Das Ehepaar hat Karriere gemacht im Dritten Reich. Als Hitler-Putsch-Teilnehmer ist Hans Frank ein Mann der ersten Stunde. Der studierte Jurist wird früh Hitlers Rechtsanwalt, gründet 1928 den „Bund Nationalsozialistischer Deutscher Juristen“ und damit die erste Fachorganisation der NSDAP, avanciert mit verschiedenen Ämtern zum obersten Juristen der Partei, wird nach der Machtergreifung Bayerischer Justizminister, später Reichsminister ohne Geschäftsbereich und 1939 nach dem Überfall auf Polen der dortige Generalgouverneur.

Als solcher ist er Chef der Zivilverwaltung und verschleppt eine Million Menschen zur Zwangsarbeit in deutschen Fabriken, lässt die polnischen Jüdinnen und Juden in Ghettos internieren, damit sie alsbald nach Treblinka oder Majdanek deportiert werden können, und er verantwortet – auf „seinem“ Territorium – politisch den Völkermord in den Vernichtungslagern.
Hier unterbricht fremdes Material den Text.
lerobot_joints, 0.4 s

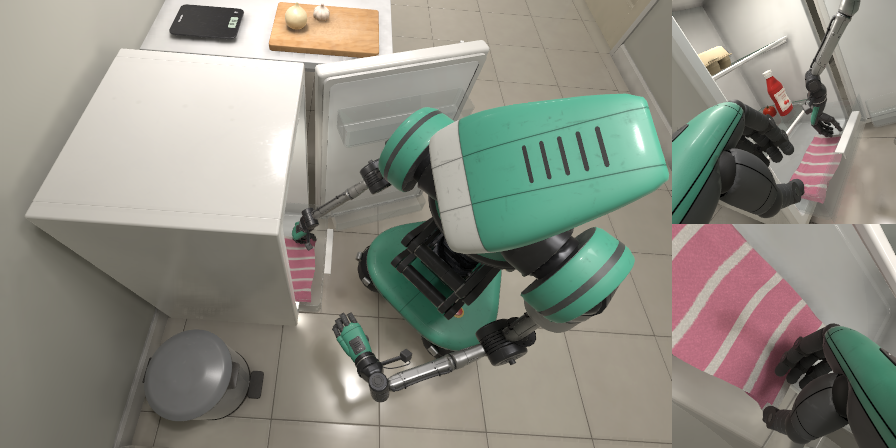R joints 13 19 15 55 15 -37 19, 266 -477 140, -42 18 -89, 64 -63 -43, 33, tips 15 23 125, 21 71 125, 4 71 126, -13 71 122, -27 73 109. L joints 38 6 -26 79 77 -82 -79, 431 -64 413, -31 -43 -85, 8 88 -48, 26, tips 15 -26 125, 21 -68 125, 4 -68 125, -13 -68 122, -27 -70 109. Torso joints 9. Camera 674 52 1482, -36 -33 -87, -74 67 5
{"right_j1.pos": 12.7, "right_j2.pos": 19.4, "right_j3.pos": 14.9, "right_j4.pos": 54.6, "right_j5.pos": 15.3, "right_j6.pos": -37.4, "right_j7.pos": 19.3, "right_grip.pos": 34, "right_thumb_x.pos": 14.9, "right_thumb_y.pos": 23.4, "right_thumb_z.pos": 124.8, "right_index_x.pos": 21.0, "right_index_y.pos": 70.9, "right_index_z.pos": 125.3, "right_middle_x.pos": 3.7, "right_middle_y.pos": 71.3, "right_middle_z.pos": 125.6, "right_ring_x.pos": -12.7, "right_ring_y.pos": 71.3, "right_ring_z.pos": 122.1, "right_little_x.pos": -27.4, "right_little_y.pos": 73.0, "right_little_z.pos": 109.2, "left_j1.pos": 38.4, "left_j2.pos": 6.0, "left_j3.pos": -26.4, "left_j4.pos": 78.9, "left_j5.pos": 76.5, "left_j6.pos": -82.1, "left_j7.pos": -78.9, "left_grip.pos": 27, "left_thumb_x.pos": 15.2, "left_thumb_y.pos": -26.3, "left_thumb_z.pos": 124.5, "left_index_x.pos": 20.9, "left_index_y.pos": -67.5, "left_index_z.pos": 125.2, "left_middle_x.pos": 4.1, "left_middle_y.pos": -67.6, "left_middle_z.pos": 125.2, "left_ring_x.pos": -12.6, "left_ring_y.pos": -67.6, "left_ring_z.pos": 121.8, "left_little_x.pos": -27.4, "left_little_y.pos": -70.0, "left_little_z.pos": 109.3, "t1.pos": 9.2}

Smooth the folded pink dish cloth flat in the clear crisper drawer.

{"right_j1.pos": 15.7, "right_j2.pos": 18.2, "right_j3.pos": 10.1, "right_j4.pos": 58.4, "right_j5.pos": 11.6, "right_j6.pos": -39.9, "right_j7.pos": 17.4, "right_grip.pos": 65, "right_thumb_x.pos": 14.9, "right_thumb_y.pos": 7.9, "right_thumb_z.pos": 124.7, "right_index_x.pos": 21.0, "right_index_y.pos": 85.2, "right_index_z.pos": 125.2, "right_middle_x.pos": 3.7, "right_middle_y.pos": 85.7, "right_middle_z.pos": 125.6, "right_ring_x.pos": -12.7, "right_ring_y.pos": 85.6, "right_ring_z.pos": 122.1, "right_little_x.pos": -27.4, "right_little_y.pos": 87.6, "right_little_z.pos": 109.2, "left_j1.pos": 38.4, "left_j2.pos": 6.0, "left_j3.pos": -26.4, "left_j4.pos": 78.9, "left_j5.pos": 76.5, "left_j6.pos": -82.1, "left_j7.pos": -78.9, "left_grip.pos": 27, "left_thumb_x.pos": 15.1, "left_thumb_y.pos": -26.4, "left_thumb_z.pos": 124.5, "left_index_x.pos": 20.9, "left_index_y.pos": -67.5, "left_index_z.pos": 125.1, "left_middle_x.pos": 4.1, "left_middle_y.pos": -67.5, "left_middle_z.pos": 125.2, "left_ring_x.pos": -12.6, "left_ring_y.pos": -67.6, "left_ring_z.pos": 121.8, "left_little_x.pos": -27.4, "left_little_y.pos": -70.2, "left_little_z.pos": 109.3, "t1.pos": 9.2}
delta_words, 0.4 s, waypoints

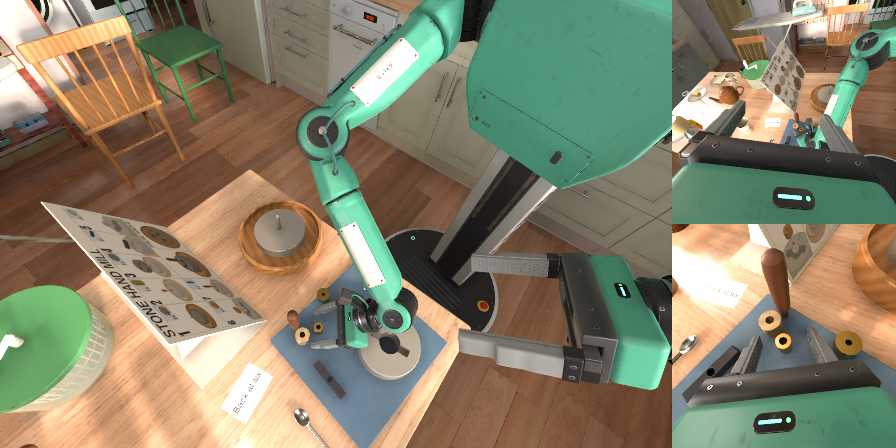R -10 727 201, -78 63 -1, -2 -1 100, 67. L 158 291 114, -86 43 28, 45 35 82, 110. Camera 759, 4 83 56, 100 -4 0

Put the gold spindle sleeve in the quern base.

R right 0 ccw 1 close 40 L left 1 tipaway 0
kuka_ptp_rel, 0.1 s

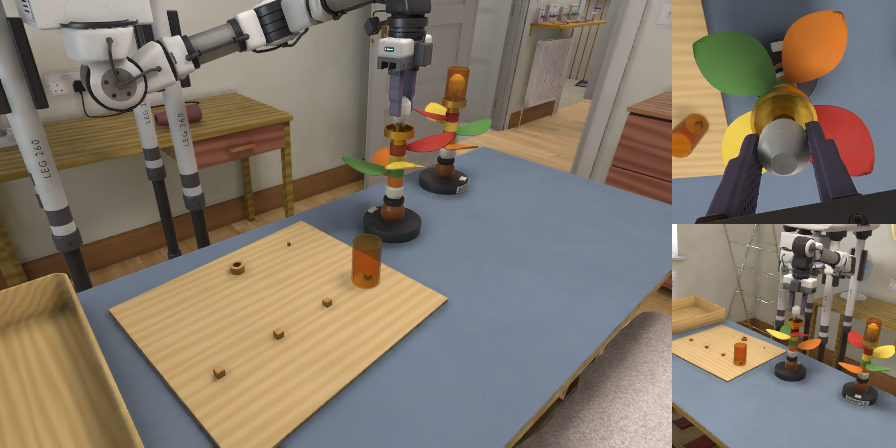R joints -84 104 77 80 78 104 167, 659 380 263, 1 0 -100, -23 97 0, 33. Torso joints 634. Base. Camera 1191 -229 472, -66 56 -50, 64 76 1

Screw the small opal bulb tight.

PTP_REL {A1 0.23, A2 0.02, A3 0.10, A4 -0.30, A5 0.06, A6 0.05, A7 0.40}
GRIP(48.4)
Bald ist sein Beiname „Schlächter von Polen“, und an den Enteignungen bereichert Hans Frank sich dermaßen, dass es im Volksmund heißt: „Im Westen liegt Frankreich und im Osten wird Frank reich.“ Seine Gemahlin Brigitte klappert unterdessen im Mercedes-Cabriolet die Ghettos ab und kommt schwer bepackt mit Pelzmänteln und Schmuck zurück nach Hause auf die Burg am Krakauer Wawel, wo einst die polnischen Könige residierten. In vollem Ernst nennt sie sich die „Königin von Polen“.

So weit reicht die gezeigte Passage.